By definition, lying to yourself requires that you deny reality and distort the truth. That carries all sorts of costs. “I tell myself the army I’m facing is small even though I’m getting constant feedback that it’s really large,” Lynch says. “The cost is we get slaughtered.” (Or, to use a current example, we might loot Iraqi oil and call it “reimbursement,” though the rest of the world never knew we were fighting on an expense account.)

Another cost to distorting the truth is that you’re less likely to even get why something is funny, much less laugh at it.

You can begin to see how self-deception may have stunted Trump’s sense of the absurd. It’s a lot harder to laugh when you don’t recognize absurdity. Think of how much Trump must have had to lie to himself, perhaps even unconsciously, in order to convince millions that Obama was born in Kenya, that “I alone can fix” everything, or that he will be the healthiest president “in history.” We don’t know whether he gets how absurd he sounds. But we do know he claims all of it with a straight face.

(By the way, the liars-laugh-less formulation doesn’t work in reverse: People who don’t laugh aren’t necessarily self-deceptive or narcissistic at all. Indeed, some people don’t laugh out of low self-esteem. “Self-deception,” Lynch estimates, “explains about 20 percent of why people don’t laugh.” Besides, if we didn’t tell ourselves little white lies, he adds, “we wouldn’t get out of the bed in the morning.”)

It’s a Shame

Tony Schwartz, the repentant ghostwriter for Trump’s bestselling The Art of the Deal, explained on MSNBC recently what drives Trump’s tendency to project his own faults onto others (Hillary is the bigot; she lacks a presidential temperament). “Trump has a deep self-hatred and insecurity,” Schwartz said. “Any criticisms make him feel inadequate, and it is intolerable to feel inadequate.”

Or to be laughed at. In his stump speeches, Trump often rails against countries like Mexico and China for “laughing at us.” 

“Superficially, the problem that torments Trump is trade. But his language—they ‘beat’ us and ‘laugh’ at us—provokes the emotional power of shame,” Trump biographer (Never Enough) Michael D’Antonio writes at The Daily Beast. Trump, he says, is “all about shame—avoiding it himself, and inflicting it on others.”

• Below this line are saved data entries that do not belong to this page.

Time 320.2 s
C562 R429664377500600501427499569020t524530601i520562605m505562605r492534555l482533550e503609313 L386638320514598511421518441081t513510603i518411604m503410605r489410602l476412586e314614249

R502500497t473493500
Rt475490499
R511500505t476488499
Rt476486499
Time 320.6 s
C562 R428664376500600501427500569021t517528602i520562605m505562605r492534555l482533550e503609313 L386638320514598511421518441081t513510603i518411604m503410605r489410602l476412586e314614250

The supply of shame inside Trump is so great and near the surface that it comes bubbling up in his campaign that we naturally look for its source. As his biographer, I see it in his struggle to satisfy a strict and demanding father and his banishment, at age 13, to a military academy in Upstate New York where, Trump has said, he was subject to violence at the hands of Army veterans who staffed the school.

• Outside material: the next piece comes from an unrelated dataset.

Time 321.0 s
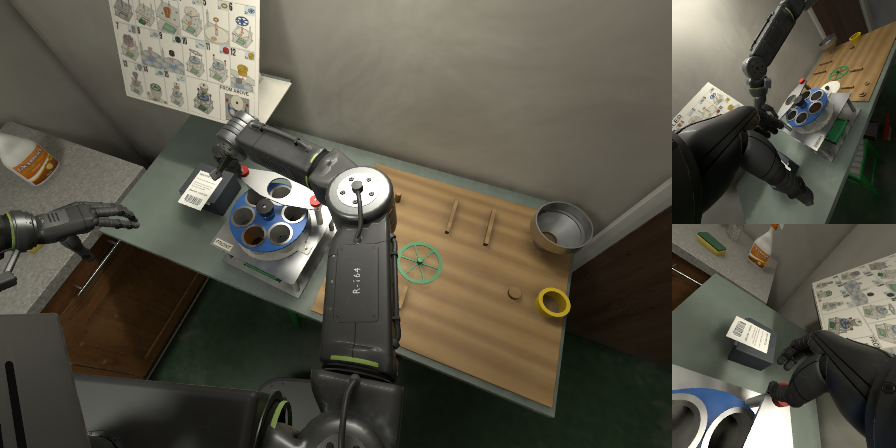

Trump was major-shamed again, D’Antonio writes, “when he lost his Trump Airline and the Plaza Hotel and became a symbol of failure in the late 1980s and early 1990s. Out of this defeat he fashioned a comeback that saw him become richer and more famous than ever.”

As a businessman who sees every crash as an opportunity, Trump may also see any public airing of his shame as a prequel to ever-greater success.

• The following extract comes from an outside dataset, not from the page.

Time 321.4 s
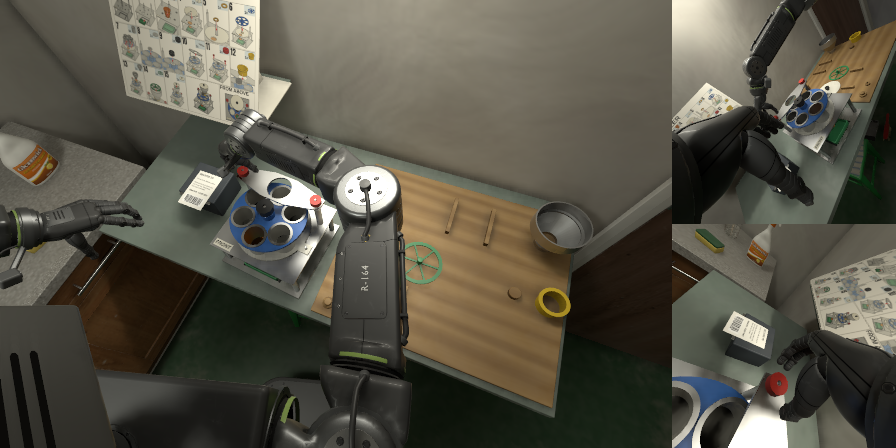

At the 2011 White House Correspondents Dinner, for example, President Obama coolly humiliated the birther-in-chief, getting the crowd and soon the whole world to laugh at him, while Trump sat there stone-faced. In all likelihood, that experience motivated him to finally make a real run for the presidency.

As best we can tell, Trump’s whole psychological dynamic might be explained as a serial encounter with public shame over his fear of inadequacy. Again and again he takes risks that everyone thinks will end his campaign—saying John McCain is no hero, mocking a disabled reporter, attacking a Gold Star family. It’s as if he’s courting the thing that hurts him: Each encounter allows him to touch his shame and still walk away.

Like Dostoevsky’s The Gambler, Trump likes the thrill of getting so close to being exposed and still winning—until, of course, he finally loses, which may be what he really wants. Although, if he achieves that, he’ll probably just redefine it as a success.

It’s all too bad. As the shrinks say, “laughter relieves shame.” Laughing, especially at oneself, “is one of the main ways in which shame can be dissipated or released.”

If only Donald Trump could deeply, even convulsively laugh at himself—God knows, he has the material—he probably wouldn’t be running for president today.